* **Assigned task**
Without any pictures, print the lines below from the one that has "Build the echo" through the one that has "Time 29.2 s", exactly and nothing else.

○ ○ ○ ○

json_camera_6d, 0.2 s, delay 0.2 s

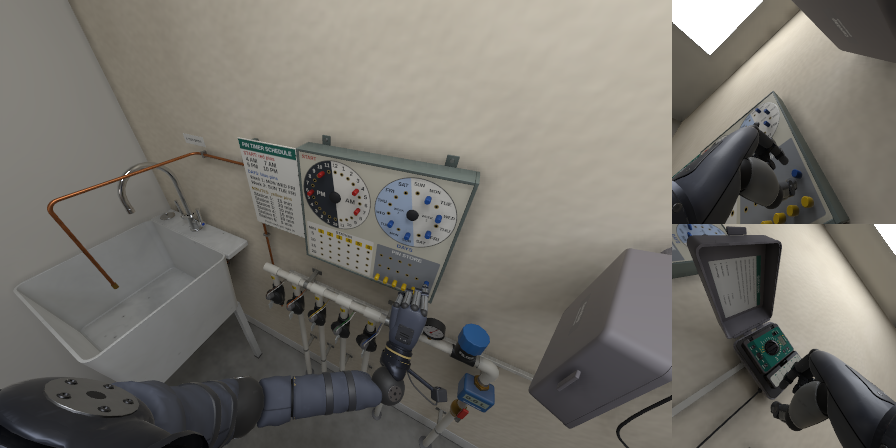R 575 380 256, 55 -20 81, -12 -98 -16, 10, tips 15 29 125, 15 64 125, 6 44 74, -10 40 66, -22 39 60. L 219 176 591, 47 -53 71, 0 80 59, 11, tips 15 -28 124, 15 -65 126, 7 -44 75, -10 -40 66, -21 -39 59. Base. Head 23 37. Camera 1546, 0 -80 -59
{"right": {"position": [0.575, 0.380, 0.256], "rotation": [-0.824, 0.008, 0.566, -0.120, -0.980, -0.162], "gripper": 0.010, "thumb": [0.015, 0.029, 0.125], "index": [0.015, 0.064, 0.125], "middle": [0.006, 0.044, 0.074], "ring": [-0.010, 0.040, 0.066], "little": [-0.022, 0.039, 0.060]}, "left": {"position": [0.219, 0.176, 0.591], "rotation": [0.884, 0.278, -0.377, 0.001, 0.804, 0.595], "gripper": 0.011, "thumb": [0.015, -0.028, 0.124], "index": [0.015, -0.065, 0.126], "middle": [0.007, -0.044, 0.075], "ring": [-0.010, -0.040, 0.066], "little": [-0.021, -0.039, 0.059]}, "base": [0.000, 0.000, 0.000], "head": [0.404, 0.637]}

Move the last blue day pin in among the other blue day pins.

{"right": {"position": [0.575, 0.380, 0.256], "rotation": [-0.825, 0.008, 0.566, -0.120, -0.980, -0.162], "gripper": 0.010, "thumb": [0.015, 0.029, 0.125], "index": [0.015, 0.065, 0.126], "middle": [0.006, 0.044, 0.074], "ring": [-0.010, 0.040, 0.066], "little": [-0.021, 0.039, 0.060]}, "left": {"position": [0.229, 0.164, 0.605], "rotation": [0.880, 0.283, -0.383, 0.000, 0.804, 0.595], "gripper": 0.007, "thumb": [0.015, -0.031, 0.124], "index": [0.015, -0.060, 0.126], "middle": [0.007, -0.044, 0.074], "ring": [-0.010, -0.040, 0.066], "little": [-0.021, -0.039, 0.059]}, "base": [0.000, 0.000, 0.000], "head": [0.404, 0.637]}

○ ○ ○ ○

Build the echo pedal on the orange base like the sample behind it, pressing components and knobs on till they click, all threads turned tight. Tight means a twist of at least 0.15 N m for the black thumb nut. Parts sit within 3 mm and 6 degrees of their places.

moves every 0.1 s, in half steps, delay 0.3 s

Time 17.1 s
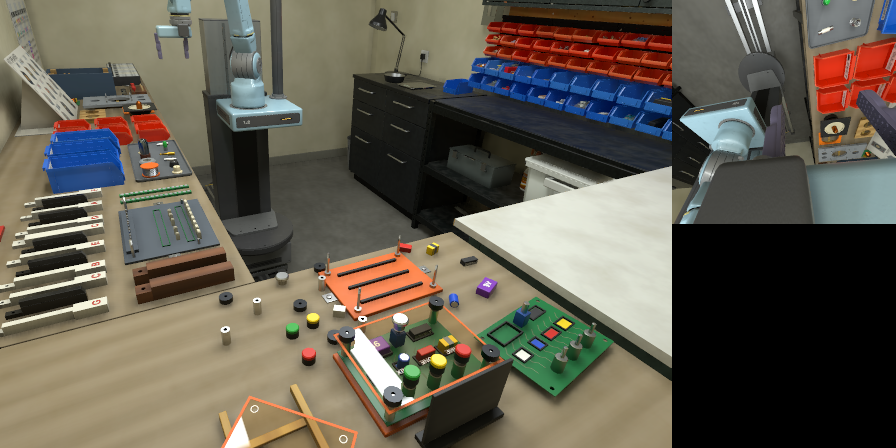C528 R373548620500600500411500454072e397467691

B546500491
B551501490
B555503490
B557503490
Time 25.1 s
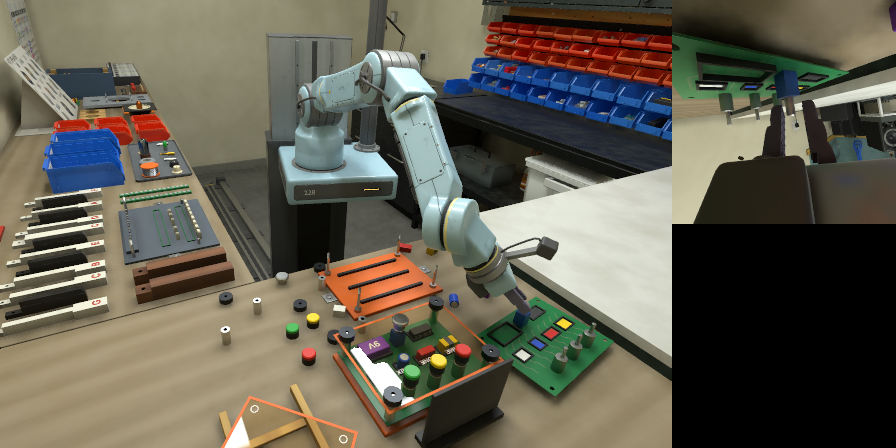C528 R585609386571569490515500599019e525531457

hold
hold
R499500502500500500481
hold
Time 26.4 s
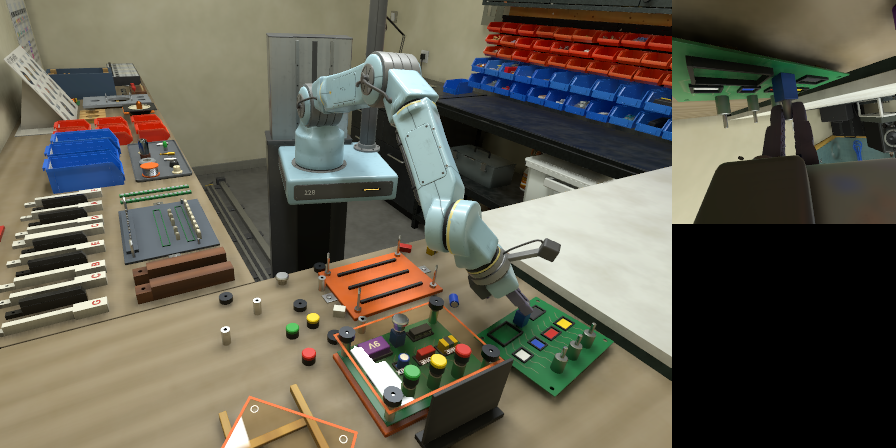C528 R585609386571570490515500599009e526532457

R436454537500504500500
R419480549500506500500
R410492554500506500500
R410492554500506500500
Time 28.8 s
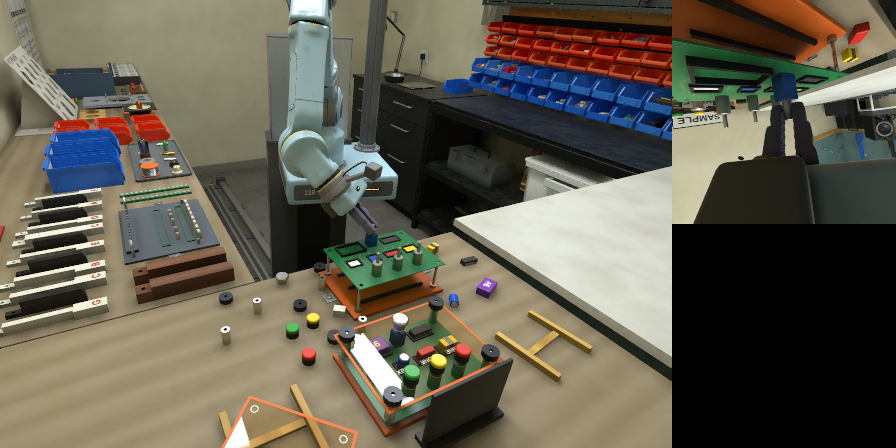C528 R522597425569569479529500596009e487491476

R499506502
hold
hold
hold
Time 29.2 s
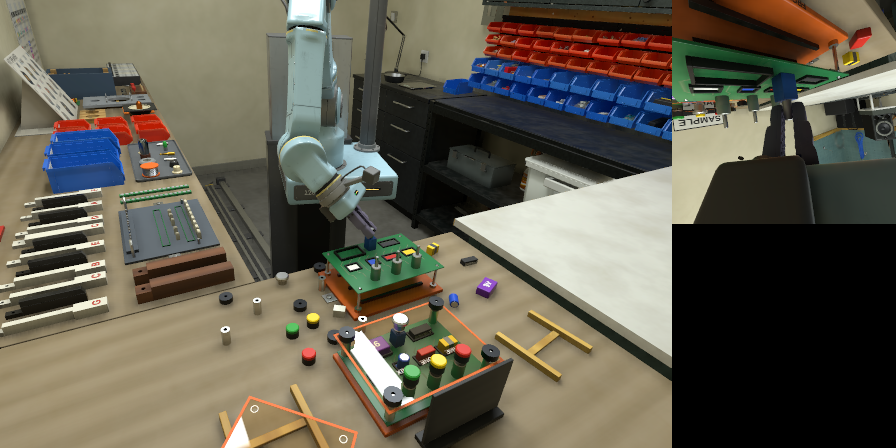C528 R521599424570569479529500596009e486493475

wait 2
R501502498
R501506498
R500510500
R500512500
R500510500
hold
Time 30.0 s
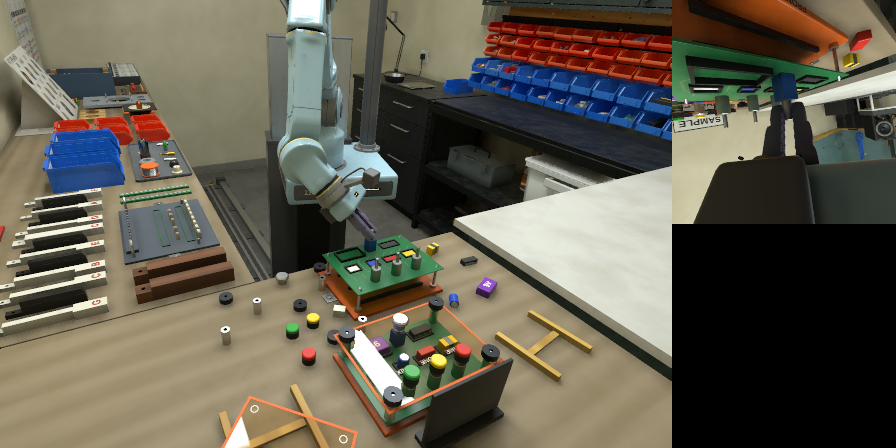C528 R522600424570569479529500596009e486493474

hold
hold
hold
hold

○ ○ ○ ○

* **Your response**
Build the echo pedal on the orange base like the sample behind it, pressing components and knobs on till they click, all threads turned tight. Tight means a twist of at least 0.15 N m for the black thumb nut. Parts sit within 3 mm and 6 degrees of their places.

moves every 0.1 s, in half steps, delay 0.3 s

Time 17.1 s
C528 R373548620500600500411500454072e397467691

B546500491
B551501490
B555503490
B557503490
Time 25.1 s
C528 R585609386571569490515500599019e525531457

hold
hold
R499500502500500500481
hold
Time 26.4 s
C528 R585609386571570490515500599009e526532457

R436454537500504500500
R419480549500506500500
R410492554500506500500
R410492554500506500500
Time 28.8 s
C528 R522597425569569479529500596009e487491476

R499506502
hold
hold
hold
Time 29.2 s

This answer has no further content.